En el caso de los nacionalistas de Escocia es distinto. No se trata de un populismo al modo del FN francés o de la Liga Norte de Italia, de los Nuevos Finlandeses o de sus semejantes en Dinamarca. Es una especie de lógica regional que incluye un proyecto de Estado, la independencia, etcétera. Es lo mismo que en el caso de Cataluña. No podemos situarlo sin más en el campo del populismo. El populismo se produce sobre todo en la extrema derecha que ha capturado [en distintos países europeos] una parte del voto que tuvo la izquierda, una franja de los votos de las clases populares.
P.Q. Las redes sociales, los nuevos medios digitales, todos esos canales de información rápida, ¿qué papel cumplen en relación a esos procesos políticos e identitarios?
A.R. Vamos a referirnos al estilo de Twitter, a esos mensajes cortos. Lo primero que tenemos que decir es que ocultan el debate político verdadero. Hablamos de discursos de 140 caracteres. Incluso 1.500 caracteres no pueden formar un programa político. Entonces, lo que se producen son respuestas precisas de un político determinado a un medio o un periodista concreto. Eso crea la ilusión de un debate político. No lo es.

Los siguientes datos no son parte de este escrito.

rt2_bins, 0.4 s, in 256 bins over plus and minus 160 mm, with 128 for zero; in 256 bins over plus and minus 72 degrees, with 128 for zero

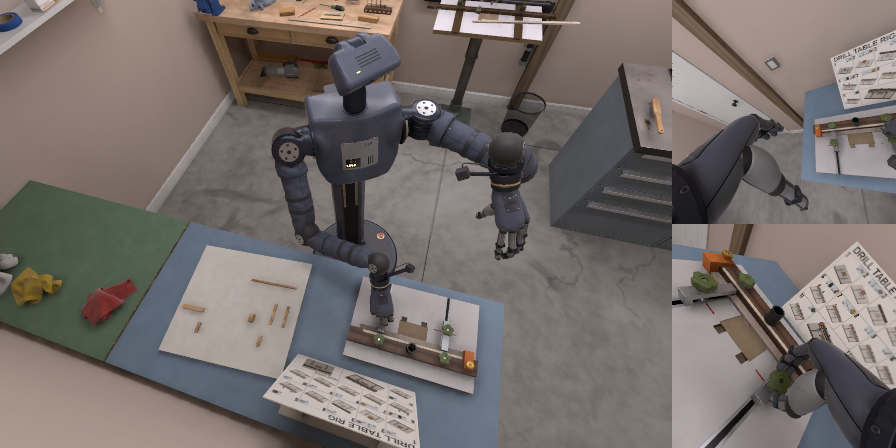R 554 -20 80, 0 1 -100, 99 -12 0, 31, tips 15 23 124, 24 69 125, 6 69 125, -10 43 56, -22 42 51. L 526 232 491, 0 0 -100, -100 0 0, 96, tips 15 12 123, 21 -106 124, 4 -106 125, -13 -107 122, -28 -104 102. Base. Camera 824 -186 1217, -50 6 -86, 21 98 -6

Los blogs parecen otra cosa, más extensos, pero ciertos usos de las redes sociales contribuyen a empobrecer el debate social y político. Se fuerza siempre la brevedad de los argumentos. Tenemos la obligación de enviar centenares de tuits al día. Eso se plantea como comunicación política. Pero no logra crear un programa, ni ofrece una perspectiva verdadera a la gente. Para mí la cuestión sigue siendo, ¿tenemos que volver a industrializar Europa? ¿Tenemos que pensar en la reindustrialización como Estados Unidos? ¿O los europeos deberíamos optar por los servicios y dejar la producción industrial a los países en desarrollo? No hay respuestas. Así que creo que los políticos asumen un rol que falsea el auténtico debate político.